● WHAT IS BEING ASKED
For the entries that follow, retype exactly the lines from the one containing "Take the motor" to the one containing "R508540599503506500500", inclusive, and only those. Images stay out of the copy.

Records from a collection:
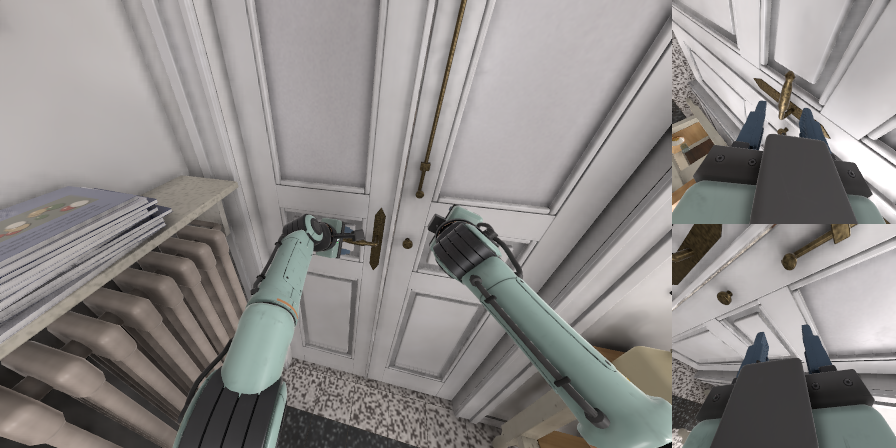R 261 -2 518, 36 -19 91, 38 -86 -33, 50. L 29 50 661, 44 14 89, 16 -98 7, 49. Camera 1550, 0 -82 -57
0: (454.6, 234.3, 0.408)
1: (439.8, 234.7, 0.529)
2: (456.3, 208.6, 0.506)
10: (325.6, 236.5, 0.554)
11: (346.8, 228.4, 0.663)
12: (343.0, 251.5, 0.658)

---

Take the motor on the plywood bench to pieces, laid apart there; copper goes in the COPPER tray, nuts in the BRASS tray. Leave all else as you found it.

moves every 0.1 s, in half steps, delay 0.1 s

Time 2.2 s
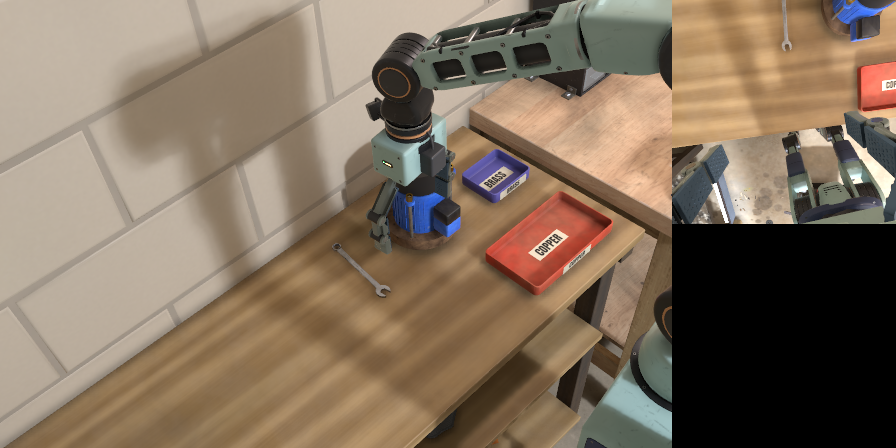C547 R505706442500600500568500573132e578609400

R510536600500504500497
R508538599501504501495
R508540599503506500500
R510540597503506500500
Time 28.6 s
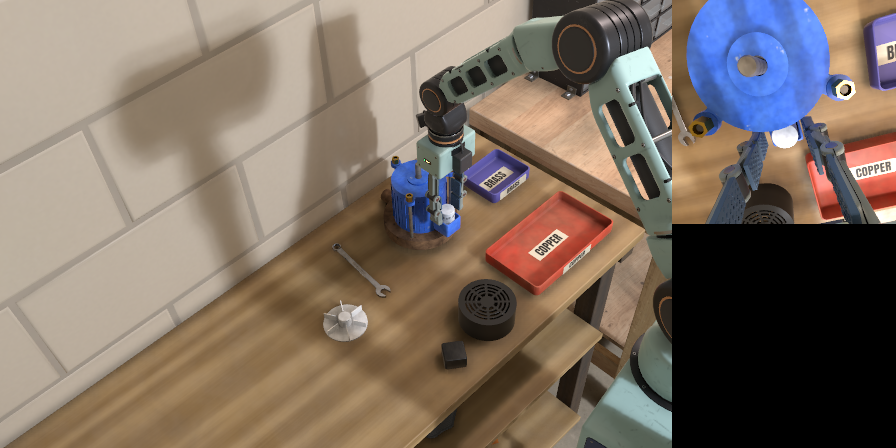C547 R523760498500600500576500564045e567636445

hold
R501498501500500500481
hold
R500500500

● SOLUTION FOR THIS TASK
Take the motor on the plywood bench to pieces, laid apart there; copper goes in the COPPER tray, nuts in the BRASS tray. Leave all else as you found it.

moves every 0.1 s, in half steps, delay 0.1 s

Time 2.2 s
C547 R505706442500600500568500573132e578609400

R510536600500504500497
R508538599501504501495
R508540599503506500500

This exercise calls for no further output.